Paula (Host): Well you've been very generous with your time with me, David. Do you have any more, articles coming out, books, anything that you'd like the audience to refer to when they are looking you up after this episode?
David Kennedy: I would encourage them to go to the website for my organization, the National Network for Safe Community.
So we are at John Jay College in New York City. And they will find way more than they want about all these.
Paula (Host): All right, great. Thank you so much for joining me. I weirdly enjoyed our conversation.[00:33:00]
David Kennedy: Good, Paula. Me too. Thanks a lot.
Paula (Host): Alright, thanks.
Paula: After we stopped recording, David asked me what I was taking away from our conversation. What stayed with me the most was the role of social intervention inside focused deterrence because I know people, people I care about who've been incarcerated for violent crimes, and I know that fear or pressure alone wouldn't have been enough to change their lives.

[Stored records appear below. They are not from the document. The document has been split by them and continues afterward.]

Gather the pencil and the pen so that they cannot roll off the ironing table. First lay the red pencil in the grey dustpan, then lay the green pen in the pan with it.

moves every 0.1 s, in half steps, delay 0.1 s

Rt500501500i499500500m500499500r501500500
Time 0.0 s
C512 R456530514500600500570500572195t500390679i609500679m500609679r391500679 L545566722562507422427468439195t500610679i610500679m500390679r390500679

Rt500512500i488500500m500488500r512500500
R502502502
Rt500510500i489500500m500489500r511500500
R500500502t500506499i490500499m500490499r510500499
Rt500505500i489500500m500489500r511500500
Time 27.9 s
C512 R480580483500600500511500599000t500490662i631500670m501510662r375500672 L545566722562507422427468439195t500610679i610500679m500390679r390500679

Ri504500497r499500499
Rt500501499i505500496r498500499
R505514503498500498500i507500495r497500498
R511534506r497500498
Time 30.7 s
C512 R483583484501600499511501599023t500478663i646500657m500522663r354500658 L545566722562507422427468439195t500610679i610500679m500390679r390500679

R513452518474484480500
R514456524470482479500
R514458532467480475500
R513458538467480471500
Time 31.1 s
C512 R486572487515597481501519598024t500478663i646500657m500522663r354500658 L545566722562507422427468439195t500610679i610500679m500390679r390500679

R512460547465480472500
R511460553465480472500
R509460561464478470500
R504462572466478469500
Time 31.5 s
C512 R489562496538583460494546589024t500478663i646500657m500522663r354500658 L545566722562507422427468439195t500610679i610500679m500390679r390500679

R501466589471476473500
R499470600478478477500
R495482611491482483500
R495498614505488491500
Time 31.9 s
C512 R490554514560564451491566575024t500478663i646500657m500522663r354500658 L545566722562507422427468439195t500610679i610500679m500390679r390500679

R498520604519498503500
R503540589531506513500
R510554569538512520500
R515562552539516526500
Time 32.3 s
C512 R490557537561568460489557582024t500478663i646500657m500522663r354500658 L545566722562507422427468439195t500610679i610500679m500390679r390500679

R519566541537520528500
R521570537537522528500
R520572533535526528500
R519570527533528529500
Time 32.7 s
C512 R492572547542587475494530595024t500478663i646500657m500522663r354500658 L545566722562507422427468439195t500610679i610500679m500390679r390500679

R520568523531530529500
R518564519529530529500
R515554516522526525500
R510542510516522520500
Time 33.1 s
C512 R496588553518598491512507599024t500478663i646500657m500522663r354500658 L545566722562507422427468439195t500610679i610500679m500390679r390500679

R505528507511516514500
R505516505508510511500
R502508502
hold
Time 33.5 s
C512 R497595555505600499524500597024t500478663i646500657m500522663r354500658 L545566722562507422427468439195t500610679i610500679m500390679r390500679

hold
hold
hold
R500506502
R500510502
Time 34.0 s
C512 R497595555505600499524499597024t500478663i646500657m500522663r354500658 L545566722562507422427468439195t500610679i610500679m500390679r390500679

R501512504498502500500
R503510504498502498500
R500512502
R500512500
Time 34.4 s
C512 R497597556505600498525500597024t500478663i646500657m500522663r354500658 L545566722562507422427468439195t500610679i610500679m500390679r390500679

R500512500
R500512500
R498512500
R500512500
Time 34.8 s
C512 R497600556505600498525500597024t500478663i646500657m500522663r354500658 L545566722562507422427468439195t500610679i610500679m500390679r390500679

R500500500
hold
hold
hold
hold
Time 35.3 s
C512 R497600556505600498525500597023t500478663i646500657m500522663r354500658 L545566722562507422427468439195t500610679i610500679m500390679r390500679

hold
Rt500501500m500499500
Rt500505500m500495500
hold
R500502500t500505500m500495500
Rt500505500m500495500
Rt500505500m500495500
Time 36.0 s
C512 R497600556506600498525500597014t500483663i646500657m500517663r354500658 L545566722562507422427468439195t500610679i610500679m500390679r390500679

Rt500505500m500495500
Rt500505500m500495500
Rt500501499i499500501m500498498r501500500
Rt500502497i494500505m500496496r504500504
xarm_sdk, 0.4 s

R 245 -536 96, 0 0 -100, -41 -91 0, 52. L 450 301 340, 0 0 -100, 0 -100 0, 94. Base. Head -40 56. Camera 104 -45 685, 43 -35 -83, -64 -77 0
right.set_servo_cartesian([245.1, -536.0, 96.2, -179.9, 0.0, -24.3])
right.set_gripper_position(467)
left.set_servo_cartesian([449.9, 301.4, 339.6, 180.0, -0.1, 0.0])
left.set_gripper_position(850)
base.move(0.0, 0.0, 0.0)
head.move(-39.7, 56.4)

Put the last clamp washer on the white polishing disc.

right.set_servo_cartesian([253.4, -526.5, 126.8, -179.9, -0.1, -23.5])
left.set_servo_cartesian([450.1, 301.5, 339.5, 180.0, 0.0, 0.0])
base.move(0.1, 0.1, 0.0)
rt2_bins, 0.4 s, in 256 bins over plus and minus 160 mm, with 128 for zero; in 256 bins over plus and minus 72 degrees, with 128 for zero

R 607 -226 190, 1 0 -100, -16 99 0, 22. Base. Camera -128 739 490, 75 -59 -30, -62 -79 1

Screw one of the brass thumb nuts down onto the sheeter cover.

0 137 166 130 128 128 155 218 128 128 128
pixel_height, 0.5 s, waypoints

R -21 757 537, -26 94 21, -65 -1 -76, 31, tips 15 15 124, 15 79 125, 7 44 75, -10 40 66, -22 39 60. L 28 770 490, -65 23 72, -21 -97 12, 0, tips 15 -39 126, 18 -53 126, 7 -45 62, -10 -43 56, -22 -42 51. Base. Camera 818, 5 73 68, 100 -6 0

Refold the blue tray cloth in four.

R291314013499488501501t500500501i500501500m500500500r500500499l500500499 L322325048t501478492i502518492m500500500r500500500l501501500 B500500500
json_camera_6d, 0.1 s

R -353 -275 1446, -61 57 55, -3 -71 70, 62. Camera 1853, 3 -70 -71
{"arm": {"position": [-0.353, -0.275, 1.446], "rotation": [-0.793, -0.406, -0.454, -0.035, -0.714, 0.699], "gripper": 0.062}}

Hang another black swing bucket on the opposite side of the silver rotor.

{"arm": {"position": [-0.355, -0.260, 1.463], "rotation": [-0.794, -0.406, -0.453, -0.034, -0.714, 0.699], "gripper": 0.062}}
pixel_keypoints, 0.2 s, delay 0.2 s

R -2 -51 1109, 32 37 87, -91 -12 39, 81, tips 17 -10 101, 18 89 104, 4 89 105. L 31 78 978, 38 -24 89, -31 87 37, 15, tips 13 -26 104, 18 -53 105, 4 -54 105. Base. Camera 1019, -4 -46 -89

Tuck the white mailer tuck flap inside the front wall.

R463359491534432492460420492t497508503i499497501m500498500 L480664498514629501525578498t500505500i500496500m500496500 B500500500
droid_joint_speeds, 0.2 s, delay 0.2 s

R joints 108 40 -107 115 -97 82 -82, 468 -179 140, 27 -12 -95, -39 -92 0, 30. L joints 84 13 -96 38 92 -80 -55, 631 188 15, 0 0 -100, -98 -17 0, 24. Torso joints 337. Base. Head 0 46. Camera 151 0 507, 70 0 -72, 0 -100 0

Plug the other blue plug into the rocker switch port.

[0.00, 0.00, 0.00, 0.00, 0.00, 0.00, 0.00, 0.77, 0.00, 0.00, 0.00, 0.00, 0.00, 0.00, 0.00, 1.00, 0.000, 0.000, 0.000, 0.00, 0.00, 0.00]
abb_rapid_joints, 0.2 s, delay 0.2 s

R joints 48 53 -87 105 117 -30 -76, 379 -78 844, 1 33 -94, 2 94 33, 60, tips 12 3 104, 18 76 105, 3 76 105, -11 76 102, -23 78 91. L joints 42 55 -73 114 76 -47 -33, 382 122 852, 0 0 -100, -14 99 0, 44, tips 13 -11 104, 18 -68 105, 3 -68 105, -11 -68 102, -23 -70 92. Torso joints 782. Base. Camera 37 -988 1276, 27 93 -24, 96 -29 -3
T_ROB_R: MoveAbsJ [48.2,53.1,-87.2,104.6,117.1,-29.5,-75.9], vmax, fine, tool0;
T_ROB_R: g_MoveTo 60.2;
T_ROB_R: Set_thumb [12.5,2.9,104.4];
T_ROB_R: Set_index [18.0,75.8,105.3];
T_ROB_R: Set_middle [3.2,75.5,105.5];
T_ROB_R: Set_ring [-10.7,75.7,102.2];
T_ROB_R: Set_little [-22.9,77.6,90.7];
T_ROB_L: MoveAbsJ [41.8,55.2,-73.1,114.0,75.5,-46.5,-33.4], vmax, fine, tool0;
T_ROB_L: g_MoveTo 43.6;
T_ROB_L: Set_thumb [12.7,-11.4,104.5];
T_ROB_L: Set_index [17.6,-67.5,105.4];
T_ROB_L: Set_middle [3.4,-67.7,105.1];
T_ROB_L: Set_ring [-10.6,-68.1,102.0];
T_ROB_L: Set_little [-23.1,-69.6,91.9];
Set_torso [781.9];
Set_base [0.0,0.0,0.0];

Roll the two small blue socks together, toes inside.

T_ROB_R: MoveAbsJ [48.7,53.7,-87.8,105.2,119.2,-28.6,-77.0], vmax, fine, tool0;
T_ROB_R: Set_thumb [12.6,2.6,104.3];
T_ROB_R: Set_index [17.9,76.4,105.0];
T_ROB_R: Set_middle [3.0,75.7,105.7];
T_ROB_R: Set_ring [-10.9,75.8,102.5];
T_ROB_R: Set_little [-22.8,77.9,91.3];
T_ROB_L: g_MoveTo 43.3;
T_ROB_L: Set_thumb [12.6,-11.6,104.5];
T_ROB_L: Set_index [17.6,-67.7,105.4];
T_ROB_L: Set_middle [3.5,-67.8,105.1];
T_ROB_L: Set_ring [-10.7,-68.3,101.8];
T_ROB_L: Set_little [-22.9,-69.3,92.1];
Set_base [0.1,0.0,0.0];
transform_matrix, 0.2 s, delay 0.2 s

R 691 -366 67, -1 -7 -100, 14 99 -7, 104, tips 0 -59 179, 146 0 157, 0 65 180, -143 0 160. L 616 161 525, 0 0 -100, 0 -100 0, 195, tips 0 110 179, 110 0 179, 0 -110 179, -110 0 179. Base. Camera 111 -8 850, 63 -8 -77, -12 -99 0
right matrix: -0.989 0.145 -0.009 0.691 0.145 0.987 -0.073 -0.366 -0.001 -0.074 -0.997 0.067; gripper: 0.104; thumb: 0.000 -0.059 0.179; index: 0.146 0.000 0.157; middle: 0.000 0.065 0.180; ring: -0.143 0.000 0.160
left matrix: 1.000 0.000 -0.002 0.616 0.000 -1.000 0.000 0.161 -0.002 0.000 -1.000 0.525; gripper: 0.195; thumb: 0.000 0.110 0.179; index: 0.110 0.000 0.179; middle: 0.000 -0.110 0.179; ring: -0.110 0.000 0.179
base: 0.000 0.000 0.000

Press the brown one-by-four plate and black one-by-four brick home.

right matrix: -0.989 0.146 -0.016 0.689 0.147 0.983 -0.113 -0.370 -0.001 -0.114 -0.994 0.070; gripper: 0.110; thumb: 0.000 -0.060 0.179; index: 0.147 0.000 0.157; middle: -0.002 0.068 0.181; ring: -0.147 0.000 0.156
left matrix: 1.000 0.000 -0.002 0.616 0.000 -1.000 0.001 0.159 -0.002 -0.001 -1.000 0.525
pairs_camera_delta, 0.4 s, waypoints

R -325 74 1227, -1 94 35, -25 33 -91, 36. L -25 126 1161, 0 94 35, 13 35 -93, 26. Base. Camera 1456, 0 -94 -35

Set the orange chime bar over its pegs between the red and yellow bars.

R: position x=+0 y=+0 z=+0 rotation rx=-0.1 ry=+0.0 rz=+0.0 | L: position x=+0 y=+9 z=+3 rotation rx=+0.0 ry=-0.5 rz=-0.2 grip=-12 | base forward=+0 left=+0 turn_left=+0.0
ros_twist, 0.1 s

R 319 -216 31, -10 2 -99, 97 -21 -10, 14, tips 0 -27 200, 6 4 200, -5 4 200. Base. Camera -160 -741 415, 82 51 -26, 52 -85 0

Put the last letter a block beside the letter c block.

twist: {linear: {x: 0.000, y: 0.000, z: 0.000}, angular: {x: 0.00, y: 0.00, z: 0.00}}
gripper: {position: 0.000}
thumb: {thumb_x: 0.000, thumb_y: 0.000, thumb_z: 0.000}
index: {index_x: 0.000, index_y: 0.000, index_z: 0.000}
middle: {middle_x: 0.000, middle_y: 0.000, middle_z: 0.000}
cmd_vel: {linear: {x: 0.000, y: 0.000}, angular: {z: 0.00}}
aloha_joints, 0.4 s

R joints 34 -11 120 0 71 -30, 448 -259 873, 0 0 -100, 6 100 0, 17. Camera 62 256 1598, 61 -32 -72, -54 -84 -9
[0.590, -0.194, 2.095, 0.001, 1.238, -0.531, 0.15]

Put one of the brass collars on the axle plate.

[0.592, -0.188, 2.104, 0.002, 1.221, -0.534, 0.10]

What made change possible was having a real path out, support relationships, and help imagining a different way. That's why the social support side of focus deterrence matters to me. It recognizes people as more than the worst thing they've done at the same time, I keep wondering what it would look like if we could offer that kind of support earlier before people even reach the emergency room phase of public safety.
So far, no one has figured out how to do that at scale, and that's where the gray lives. For me, [00:34:00] holding the truth that focus deterrence can reduce real harm now while still asking what it would take to build systems that offer people a way out before violence becomes their language.